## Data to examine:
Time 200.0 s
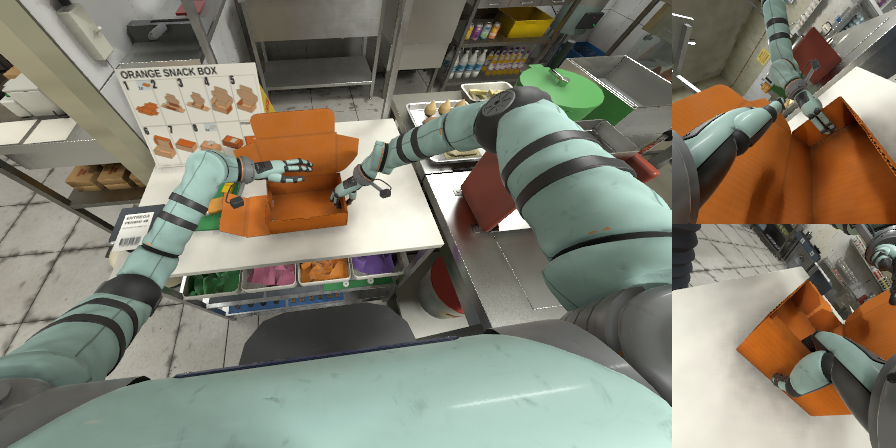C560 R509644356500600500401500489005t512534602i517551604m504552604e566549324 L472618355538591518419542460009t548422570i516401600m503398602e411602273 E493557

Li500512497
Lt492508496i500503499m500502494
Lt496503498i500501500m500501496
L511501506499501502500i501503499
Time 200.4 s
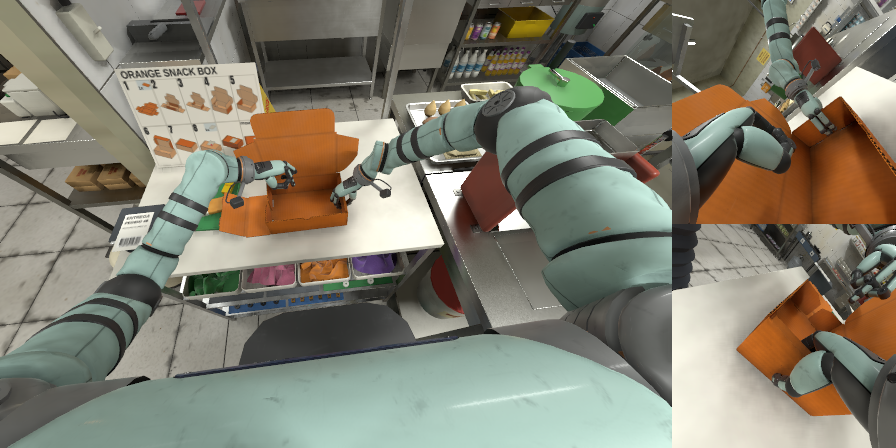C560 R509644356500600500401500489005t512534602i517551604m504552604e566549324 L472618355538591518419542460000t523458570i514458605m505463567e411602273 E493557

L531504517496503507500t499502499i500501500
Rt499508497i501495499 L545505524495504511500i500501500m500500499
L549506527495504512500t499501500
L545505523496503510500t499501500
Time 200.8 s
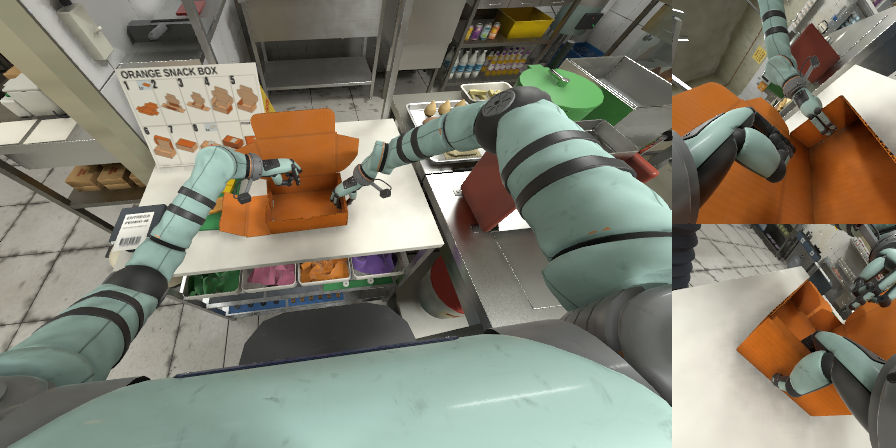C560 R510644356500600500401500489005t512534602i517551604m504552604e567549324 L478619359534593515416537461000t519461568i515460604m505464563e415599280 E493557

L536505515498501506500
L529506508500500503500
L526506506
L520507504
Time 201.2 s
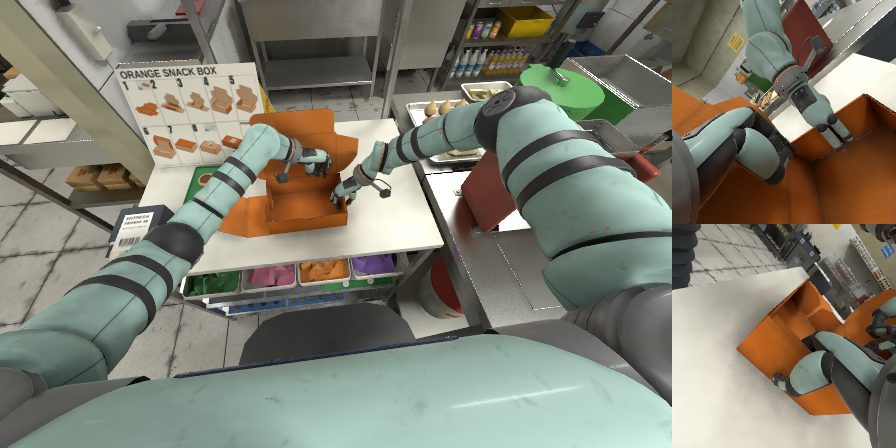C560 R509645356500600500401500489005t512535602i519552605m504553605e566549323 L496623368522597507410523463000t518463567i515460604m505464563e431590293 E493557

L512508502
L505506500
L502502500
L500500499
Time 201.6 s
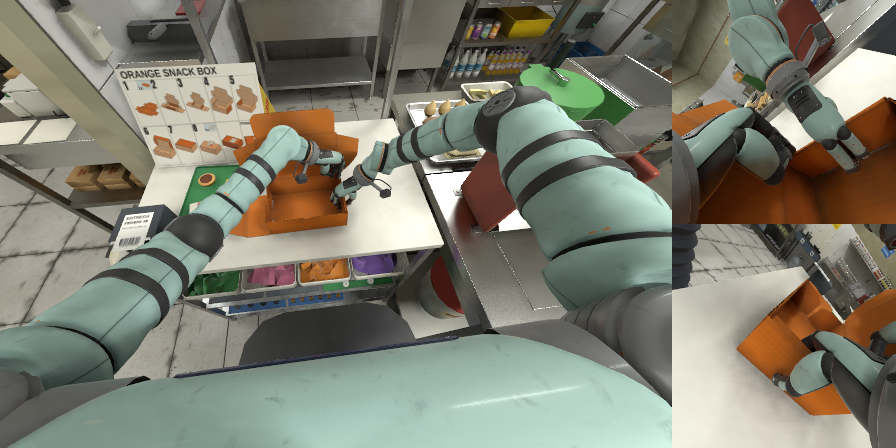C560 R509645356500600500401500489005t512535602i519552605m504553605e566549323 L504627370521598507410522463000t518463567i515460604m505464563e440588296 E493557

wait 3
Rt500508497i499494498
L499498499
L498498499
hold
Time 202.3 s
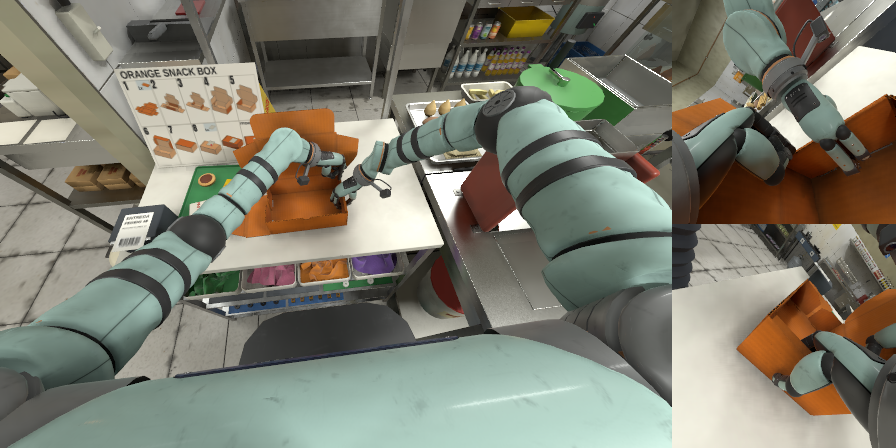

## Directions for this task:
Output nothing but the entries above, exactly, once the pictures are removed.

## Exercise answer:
Time 200.0 s
C560 R509644356500600500401500489005t512534602i517551604m504552604e566549324 L472618355538591518419542460009t548422570i516401600m503398602e411602273 E493557

Li500512497
Lt492508496i500503499m500502494
Lt496503498i500501500m500501496
L511501506499501502500i501503499
Time 200.4 s
C560 R509644356500600500401500489005t512534602i517551604m504552604e566549324 L472618355538591518419542460000t523458570i514458605m505463567e411602273 E493557

L531504517496503507500t499502499i500501500
Rt499508497i501495499 L545505524495504511500i500501500m500500499
L549506527495504512500t499501500
L545505523496503510500t499501500
Time 200.8 s
C560 R510644356500600500401500489005t512534602i517551604m504552604e567549324 L478619359534593515416537461000t519461568i515460604m505464563e415599280 E493557

L536505515498501506500
L529506508500500503500
L526506506
L520507504
Time 201.2 s
C560 R509645356500600500401500489005t512535602i519552605m504553605e566549323 L496623368522597507410523463000t518463567i515460604m505464563e431590293 E493557

L512508502
L505506500
L502502500
L500500499
Time 201.6 s
C560 R509645356500600500401500489005t512535602i519552605m504553605e566549323 L504627370521598507410522463000t518463567i515460604m505464563e440588296 E493557

wait 3
Rt500508497i499494498
L499498499
L498498499
hold
Time 202.3 s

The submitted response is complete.